One concerned pastor, the Rev Dr VG Panton, once intervened among warring gangs in Montego Bay and succeeded in stemming (at that time practically eradicating) deadly feuds and helping many young men to move on to more productive lives. Through belief in the resurrection of the Christ and the power it engenders, slaves were freed, nations won independence, natives were educated, and hosts of despondent people regained hope, got new beginnings and experienced better lives. On Holy Wednesday I was at the hospital visiting a St Elizabeth senior citizen who had suffered a stroke and was very near death. Her son, a preacher living in the US, organised a prayer group, flew to Jamaica and managed to rush his mother to America for treatment, so that by Wednesday, less than three weeks later, his mother had regained speech, restarted use of her limbs and was offering prayers of praise for her new lease on life.

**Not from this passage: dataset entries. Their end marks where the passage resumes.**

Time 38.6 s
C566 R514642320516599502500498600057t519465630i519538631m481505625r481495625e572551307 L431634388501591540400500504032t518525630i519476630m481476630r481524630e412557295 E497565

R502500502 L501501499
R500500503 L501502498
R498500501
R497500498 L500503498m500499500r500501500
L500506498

There is a lot of hopelessness in Jamaica and our world. The greatest hope for deliverance is not in politicians, corporations, churches, or even in any human hero or institution. Each reader will find greatest hope through faith in Christ and the message of his resurrection. Read that story again and see how the symbols, themes, imageries and developments illustrate current events in your own life and in the Jamaican situation. Consider the cross and reflect on poverty, illness and other vicissitudes. Contemplate the crowds and ponder the people involved from Palm Sunday to Easter Sunday and see yourself and your fellowmen today. Most important, look at Christ as he endured His passion, succumbed to death, but ultimately triumphed in resurrection. All is not lost for Jamaica and Jamaicans because the resurrection pericope of Easter teaches that there is new life, even after what seems like the end of it all at death. Moreover, this resurrection can recur in the same life many times until that soul transitions to higher existence in the afterlife to experience the final resurrection. Happy Resurrection Season!